5.2. Supercooled Water Droplet Flow Field and Impingement Characteristics

Figure 16 illustrates the velocity distributions of supercooled water droplets on the mid-section of the intake ducts and intake casing flow channels, as well as Section 1 and Section 2, which are cross-sections perpendicular to the flow direction, adjacent to the leading edges of the struts and zero-stage guide vanes, respectively. The contour values on the mid-section represent the magnitude of droplet velocity, while those on Section 1 and Section 2 denote the velocity component normal to the plane and the streamlines indicate the velocity directions of droplets on the planes. Figure 17 presents the streamwise distribution of liquid water content (LWC) for supercooled water droplets in the main flow passage.
As depicted in Figure 16a, the supercooled water droplets are entrained by the air flow and, consequently, their velocity distribution is generally consistent with that of the air itself. Specifically, droplet velocity gradually increases from the intake duct inlets to the axial flow casing outlet; it also re-accelerates after traversing through the low-velocity zone in the bypass channels.
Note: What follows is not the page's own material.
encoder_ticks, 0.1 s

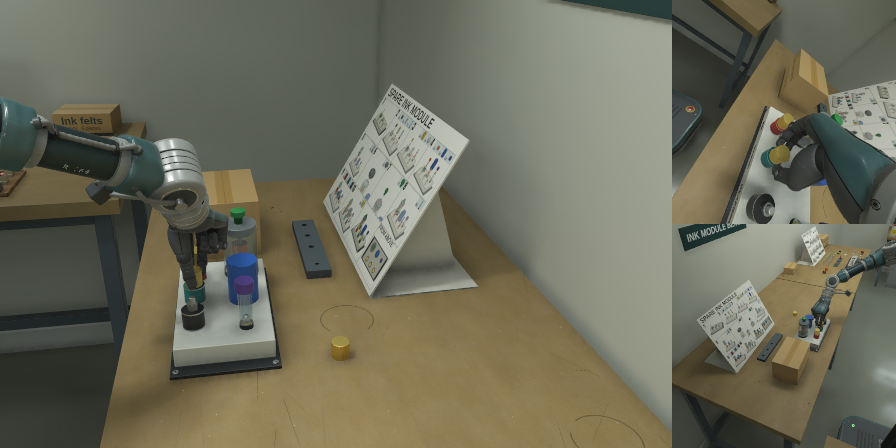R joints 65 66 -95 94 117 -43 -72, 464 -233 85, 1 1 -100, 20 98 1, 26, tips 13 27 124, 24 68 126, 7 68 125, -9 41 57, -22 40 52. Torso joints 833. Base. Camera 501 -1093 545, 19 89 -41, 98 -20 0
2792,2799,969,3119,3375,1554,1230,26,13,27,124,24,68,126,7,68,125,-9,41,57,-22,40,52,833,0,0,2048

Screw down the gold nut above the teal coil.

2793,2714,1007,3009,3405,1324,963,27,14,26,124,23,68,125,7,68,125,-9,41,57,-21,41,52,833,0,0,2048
An analysis of the droplet velocity and liquid water content (LWC) distributions indicates that upstream intake duct bifurcation exhibits a uniform distribution of both properties. Near the bifurcation, the flow diversion by bypass causes water droplets to converge toward the windward side of the intake casing, resulting in higher LWC at the windward side near the intake casing inlets, as illustrated in the frontmost part of the intake casing in Figure 17b.
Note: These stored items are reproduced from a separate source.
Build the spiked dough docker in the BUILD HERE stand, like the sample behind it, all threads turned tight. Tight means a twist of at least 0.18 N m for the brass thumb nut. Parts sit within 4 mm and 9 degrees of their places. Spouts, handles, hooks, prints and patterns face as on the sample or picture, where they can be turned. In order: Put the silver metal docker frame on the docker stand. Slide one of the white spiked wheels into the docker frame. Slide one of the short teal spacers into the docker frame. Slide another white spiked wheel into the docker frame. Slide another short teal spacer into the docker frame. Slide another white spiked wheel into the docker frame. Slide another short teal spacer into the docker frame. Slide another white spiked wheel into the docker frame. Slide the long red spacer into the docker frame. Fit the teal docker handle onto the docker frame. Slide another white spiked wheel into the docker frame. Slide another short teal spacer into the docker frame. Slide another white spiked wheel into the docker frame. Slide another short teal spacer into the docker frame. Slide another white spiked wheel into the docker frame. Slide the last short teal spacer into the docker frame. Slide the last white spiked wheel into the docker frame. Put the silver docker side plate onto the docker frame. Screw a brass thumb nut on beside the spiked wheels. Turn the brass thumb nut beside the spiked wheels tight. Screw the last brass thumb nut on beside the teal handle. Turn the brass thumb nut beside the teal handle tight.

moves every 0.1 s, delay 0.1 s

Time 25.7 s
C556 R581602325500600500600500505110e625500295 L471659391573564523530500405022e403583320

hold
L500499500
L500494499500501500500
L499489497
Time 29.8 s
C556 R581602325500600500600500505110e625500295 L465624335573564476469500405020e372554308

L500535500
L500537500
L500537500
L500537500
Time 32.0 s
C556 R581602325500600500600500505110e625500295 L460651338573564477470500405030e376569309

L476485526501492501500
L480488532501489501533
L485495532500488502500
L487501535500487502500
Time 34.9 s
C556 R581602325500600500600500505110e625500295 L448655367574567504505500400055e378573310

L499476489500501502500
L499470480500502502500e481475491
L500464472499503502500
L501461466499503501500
After supercooled water droplets enter the intake casing flow channel, the high-speed hot air efflux adjacent to the front end of the casing obstructs the droplets near the wall, deflecting their trajectory toward the channel’s mid-region. This results in a higher liquid water content (LWC) in the mid-region of the intake casing, as shown in Figure 17b. Concurrently, droplets in the channel mid-region accelerate streamwise due to the entrainment by high-speed air flow near hot air outlets, while droplets at the top and bottom of the intake casing flow channel exhibit reduced velocities due to the hot air efflux at the casing front end. This effect persists downstream in the intake casing flow channel, causing higher droplet velocities on the left and right sides of Section 1 compared to the top and bottom. Additionally, the inward contraction of the casing channel directs the droplets toward the inner wall, a trajectory confirmed by the streamlines in Figure 16b. Consequently, the LWC near the inner wall of Section 1 becomes notably high, reaching a maximum of 13 g/m3, as depicted in Figure 17c.
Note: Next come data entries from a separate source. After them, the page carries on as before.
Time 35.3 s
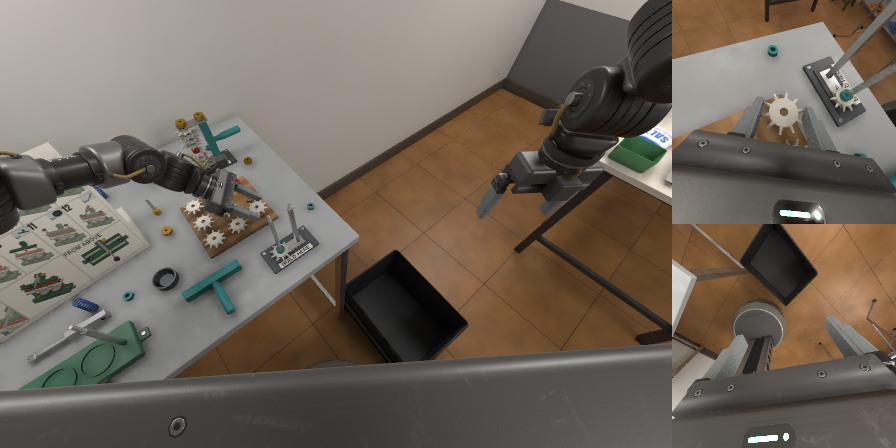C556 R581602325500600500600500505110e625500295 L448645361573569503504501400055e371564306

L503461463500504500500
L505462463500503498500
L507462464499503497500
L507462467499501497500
After supercooled water droplets approach the struts, they primarily accumulate near the inner support of struts. As the droplets are entrained downstream, a portion impinges on the strut surfaces, while the remainder continues through the passages between them. As previously analyzed, the droplet flow is initially concentrated near the inner wall of the channel before reaching the struts. And, the droplet streamlines depicted in Section 1 indicate that, upon entering the strut region, droplets predominantly impinge on the strut roots, while the remaining droplets flow downstream along the strut airfoils. Consequently, Section 2 exhibits distinct peak regions of droplet velocity and liquid water content (LWC), with these peaks approximately located downstream of the channels between adjacent struts, as illustrated in Figure 16c and Figure 17d. As a result of partial droplet impingement on the struts and their inner/outer support surfaces, the maximum LWC on Section 2 is only 6 g/m3.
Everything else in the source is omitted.